ELEN E4835, Spring 2013
Intro. to Adaptive Signal Representations:
    Learning and Optimization for Signal Processing
Mondays and Wednesdays 10:10-11:25 AM
Mudd 834

Instructor:
Prof. John Wright
Email: johnwright@ee.columbia.edu
Office: 716 CEPSR
Office hours: Thursdays 10-11 AM
                      (or by appointment)

Teaching assistant:
Xiao-Ming Wu
Email:  
Office: 
Office hours: TBA
             
                   
The goal of this course is to introduce students to tools from numerical optimization and statistical learning that are useful for intelligently processing signals such as images, videos, audio and more. The course will be taught at at the level of an advanced undergraduate or master's student, with an emphasis on problem formulation.

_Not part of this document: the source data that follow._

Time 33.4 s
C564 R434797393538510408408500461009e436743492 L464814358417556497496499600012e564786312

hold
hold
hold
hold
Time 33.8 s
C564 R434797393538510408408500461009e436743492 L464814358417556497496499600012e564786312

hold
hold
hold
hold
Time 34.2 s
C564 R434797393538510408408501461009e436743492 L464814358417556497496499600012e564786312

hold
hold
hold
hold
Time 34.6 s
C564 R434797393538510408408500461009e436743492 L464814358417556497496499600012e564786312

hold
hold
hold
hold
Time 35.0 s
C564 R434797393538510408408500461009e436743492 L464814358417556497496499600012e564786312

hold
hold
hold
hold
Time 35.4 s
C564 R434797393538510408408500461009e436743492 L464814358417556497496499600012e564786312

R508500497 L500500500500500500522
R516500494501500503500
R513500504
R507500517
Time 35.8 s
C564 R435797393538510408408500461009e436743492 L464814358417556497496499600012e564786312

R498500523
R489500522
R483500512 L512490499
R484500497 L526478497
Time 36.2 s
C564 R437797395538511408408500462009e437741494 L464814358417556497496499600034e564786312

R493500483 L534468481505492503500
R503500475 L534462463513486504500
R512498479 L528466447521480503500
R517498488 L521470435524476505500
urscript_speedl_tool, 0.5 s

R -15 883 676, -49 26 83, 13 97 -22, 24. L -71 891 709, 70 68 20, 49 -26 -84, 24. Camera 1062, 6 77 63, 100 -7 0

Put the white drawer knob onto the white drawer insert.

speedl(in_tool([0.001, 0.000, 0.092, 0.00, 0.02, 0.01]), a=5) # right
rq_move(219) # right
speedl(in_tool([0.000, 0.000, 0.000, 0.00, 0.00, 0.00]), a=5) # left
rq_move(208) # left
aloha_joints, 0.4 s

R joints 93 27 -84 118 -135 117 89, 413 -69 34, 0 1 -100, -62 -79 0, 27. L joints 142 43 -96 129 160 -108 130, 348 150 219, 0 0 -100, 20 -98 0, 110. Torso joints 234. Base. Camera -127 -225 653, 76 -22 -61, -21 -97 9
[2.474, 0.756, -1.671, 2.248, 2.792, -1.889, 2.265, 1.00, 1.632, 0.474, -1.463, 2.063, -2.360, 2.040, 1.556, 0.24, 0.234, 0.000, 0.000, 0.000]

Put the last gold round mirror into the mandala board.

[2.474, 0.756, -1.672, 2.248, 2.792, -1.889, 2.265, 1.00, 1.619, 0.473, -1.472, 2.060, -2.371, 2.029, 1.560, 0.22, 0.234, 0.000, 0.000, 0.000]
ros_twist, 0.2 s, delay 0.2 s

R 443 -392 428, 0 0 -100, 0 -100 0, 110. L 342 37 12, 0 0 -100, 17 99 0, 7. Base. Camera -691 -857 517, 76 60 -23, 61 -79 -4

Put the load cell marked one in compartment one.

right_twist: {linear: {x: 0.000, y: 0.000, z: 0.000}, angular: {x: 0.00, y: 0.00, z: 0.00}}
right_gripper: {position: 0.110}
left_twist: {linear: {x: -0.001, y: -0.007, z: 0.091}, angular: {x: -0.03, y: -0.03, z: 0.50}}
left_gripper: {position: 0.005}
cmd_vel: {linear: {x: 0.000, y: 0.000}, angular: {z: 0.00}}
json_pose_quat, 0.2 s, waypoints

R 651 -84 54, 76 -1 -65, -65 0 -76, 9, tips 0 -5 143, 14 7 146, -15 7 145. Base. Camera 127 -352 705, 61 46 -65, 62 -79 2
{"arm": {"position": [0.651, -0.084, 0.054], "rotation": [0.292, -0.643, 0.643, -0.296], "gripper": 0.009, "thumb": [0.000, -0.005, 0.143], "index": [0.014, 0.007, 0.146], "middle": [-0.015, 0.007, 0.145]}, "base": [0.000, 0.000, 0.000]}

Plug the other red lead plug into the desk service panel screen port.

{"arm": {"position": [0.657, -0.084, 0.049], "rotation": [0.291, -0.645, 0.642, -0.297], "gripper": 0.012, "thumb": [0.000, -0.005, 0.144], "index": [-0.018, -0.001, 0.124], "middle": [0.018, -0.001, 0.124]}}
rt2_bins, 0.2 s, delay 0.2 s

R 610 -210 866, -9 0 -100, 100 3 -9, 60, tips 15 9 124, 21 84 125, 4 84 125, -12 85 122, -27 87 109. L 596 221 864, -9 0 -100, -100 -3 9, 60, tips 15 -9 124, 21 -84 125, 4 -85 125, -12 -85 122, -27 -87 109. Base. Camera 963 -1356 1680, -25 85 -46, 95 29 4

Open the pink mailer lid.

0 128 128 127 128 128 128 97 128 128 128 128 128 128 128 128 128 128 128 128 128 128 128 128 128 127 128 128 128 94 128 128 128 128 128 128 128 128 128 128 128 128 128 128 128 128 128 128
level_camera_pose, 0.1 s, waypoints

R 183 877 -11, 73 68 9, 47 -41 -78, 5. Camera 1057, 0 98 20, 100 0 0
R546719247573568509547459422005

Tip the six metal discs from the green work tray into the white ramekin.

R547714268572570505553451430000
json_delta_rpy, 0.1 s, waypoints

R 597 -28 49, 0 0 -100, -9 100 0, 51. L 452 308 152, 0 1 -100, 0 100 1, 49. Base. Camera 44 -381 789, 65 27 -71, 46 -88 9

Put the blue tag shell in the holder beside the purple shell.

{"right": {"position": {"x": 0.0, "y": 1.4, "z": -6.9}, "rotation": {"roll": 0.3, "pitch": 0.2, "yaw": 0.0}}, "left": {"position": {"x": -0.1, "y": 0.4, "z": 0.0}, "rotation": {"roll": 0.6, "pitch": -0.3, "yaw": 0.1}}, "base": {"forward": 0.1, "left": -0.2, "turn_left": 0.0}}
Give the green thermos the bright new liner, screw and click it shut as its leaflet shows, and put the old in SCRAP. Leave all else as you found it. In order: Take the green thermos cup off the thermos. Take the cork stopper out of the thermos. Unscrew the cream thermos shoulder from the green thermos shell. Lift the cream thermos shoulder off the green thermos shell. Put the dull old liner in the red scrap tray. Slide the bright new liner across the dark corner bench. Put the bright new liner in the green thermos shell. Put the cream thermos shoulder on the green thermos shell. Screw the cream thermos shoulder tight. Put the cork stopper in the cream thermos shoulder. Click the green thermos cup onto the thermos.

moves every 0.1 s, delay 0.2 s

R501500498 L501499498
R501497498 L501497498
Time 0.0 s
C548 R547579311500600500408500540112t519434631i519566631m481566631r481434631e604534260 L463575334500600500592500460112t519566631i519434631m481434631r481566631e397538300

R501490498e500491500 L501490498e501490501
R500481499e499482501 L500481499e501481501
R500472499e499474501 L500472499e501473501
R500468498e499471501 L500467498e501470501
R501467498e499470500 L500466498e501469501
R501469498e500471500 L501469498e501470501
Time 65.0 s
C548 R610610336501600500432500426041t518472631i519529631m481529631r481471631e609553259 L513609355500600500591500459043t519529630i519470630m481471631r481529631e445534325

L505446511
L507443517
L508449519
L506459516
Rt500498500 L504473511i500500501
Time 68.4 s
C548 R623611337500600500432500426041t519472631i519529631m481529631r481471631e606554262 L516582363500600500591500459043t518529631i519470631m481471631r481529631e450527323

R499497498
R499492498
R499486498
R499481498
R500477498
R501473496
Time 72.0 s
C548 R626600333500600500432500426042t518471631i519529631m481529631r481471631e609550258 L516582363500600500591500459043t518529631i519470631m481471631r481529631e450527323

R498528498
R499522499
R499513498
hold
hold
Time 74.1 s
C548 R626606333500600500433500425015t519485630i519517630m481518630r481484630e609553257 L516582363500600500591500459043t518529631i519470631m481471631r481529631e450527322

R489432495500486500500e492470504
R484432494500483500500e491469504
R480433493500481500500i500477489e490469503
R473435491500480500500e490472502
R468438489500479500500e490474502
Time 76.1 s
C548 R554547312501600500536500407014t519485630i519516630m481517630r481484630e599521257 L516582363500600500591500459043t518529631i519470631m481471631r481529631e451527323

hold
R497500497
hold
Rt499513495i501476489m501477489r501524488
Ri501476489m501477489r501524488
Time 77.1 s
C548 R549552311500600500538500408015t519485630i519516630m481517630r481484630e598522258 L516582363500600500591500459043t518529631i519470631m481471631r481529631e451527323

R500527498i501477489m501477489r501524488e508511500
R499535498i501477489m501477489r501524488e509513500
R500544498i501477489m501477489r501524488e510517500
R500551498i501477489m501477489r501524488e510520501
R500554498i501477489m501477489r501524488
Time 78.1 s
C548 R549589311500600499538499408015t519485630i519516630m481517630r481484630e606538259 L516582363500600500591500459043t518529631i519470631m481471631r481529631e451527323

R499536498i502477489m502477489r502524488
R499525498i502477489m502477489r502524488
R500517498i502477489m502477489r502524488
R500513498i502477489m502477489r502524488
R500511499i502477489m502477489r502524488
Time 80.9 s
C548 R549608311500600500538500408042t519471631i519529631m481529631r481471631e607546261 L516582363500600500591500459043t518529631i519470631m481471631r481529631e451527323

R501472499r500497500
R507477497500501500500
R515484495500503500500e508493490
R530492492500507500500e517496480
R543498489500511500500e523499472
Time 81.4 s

Readings and Lecture Notes:

        Lecture 1 - January 23 -- What is it all about?
                Course introduction, examples, review of linear algebra
                HW0 released, due January 30 (just a survey!)

                Lecture 1 notes are available on CourseWorks.

         Lecture 2 - January 28 -- More linear algebra review, eigenvectors of symmetric matrices
                We reviewed linear transformations, matrices, systems of equations
                We showed that symmetric matrices have real eigenvalues and a corresponding orthonormal basis of eigenvectors.

                Some fun reading on PageRank and related topics: The $25,000,000,000 Eigenvector: The Linear Algebra Behind Google

         Lecture 3 - January 30 -- The singular value decomposition
                The material from Lectures 2-3 can also be found in the Lecture 1 notes on CourseWorks.

        Lecture 4 - February 4 -- Optimality and Computation of SVD, examples

                Turk and Pentland, Eigenfaces for Recognition
                Basri and Jacobs, Lambertian Reflectance and Linear Subspaces

                Deerwester, Dumais, Furnas, Landauer, Harshman, Indexing by Latent Semantic Analysis
                Hofmann, Probabilistic Latent Semantic Analysis

        Lecture 5 - February 6 -- More SVD examples, nonlinear extensions
                
       


Homework:

        Homework 0 - due January 30 in class [pdf] [tex]
                A quick survey to help us learn more about your background and goals for the course.
                If you had trouble downloading the file, you can turn this in February 4, or email it to me.

        Homework 1 - due February 25, available on CourseWorks


Administrative information:

Prerequisites: Past courses on linear algebra (essential) and probability (desirable). Having already taken signals and systems would be preferable. The course is aimed at undergraduates and MS students. PhD students working in other areas are also welcome. If you're uncertain whether to take the class, please talk to me. 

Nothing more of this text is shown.